Ratusan Paket Idulfitri untuk Penjaga Negeri di Kepri

1
  •   Date :  June 13, 2019
  •   Eko Ramdani
  •   Editor Dyah Sulistiowati
  •   Viewers :  76

ACTNews, BATAM – Suasana khas markas Tentara Nasional Indonesia (TNI) terasa saat tim Aksi Cepat Tanggap (ACT) mengunjungi markas prajurit Marinir Ksatrian Batalyon Infantri-10/SBY Batam di Kepulauan Riau. Terlihat para prajurit yang mengenakan seragam kebanggaan loreng hijau gelap, hilir-mudik di dalam lokasi. Tempat ini merupakan salah satu markas para penjaga negeri di perbatasan Indonesia untuk terus menjaga kedaulatan.

Kini takbir telah menggema, namun kenangan saat tim ACT singgah di markas Marinir itu masih membekas hingga hari raya tiba. Senin (3/6) lalu, ACT dengan membawa 100 paket Idulfitri hadir di sana. Membawakan kebahagiaan untuk para penjaga negeri yang rela mengurangi waktu bersama keluarga untuk terus menjaga perbatasan Indonesia.

Intan Komalasari dari tim ACT Kepulauan Riau mengatakan, di markas prajurit Marinir Ksatrian Batalyon Infantri-10/SBY Batam itu, ACT menyerahterimakan paket pangan untuk Idulfitri kepada 100 prajurit Marinir. Paket ini sebagai salah satu apresiasi ACT kepada para penjaga negeri yang tak mengenal waktu mengawal perbatasan. “Paket ini merupakan paket khusus bagi tentara atau masyarakat yang tinggal di perbatasan negara, seperti di Kepri ini yang berbatasan langsung dengan perairan Singapura dan Malaysia,” jelasnya.

Perlu diketahui, Kepulauan Riau menjadi salah satu daerah perbatasan yang sangat dekat dengan negara tetangga seperti Singapura dan Malaysia. Kepri juga berbatasan langsung dengan perairan Cina Selatan yang mencakup beberapa negara. Maka dari itu, penjagaan ketat perlu dilakukan di perbatasan negara, mengingat Indonesia memiliki wilayah yang cukup luas.

Selain paket pangan untuk penjaga negeri, di Kepri, ACT juga mengirimkan Kapal Ramadhan Anambas. Kapal yang telah berlabuh pada Sabtu (25/5) lalu itu membawa 1.500 paket pangan yang dibagikan kepada masyarakat yang tinggal di Kabupaten Kepulauan Anambas.
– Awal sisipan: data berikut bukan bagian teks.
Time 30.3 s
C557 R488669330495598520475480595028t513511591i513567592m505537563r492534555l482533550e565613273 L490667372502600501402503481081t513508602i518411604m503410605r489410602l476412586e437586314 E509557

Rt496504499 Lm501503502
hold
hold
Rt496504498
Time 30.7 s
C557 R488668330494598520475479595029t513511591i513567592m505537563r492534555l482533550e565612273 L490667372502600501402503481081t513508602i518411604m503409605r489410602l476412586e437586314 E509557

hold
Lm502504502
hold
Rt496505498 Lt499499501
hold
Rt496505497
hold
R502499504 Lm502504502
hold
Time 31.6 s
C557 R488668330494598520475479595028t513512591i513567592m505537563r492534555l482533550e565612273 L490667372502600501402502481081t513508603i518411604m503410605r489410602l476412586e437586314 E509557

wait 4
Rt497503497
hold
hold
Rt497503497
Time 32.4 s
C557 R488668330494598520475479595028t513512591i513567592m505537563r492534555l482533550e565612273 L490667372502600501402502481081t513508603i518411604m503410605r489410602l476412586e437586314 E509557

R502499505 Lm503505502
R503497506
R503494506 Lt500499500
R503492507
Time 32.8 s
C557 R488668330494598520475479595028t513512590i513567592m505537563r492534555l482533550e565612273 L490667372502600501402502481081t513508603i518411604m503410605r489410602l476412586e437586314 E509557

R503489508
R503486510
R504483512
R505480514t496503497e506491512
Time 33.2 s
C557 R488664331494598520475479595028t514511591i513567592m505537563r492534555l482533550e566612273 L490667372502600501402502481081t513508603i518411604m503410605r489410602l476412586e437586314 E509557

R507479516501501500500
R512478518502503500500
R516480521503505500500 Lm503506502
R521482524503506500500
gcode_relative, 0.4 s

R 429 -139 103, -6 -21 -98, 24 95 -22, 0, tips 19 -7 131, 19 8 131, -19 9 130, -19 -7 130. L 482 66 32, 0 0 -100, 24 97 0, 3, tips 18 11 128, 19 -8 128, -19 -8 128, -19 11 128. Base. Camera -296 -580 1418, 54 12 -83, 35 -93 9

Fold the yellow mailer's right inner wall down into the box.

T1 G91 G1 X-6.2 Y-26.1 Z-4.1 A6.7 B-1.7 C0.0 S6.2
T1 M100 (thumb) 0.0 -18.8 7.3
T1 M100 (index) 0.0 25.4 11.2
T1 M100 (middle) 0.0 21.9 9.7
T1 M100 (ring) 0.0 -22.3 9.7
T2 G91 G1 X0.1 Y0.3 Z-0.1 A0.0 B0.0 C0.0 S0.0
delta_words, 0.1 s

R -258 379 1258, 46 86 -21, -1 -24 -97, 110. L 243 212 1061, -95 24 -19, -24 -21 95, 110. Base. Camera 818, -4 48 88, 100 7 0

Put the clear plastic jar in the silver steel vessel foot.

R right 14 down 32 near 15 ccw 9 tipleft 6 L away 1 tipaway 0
Kabupaten termuda di Kepri itu merupakan salah satu pulau terluar yang dimiliki Indonesia.

Berangkat dari Jakarta, Kapal Ramadhan Anambas berlayar lebih kurang empat hari tiga malam untuk kemudian melabuh di pelabuhan yang ada di Pulau Matak. Setelahnya distribusi dilakukan kepada masyarakat prasejahtera yang menghuni berbagai pulau di Anambas. []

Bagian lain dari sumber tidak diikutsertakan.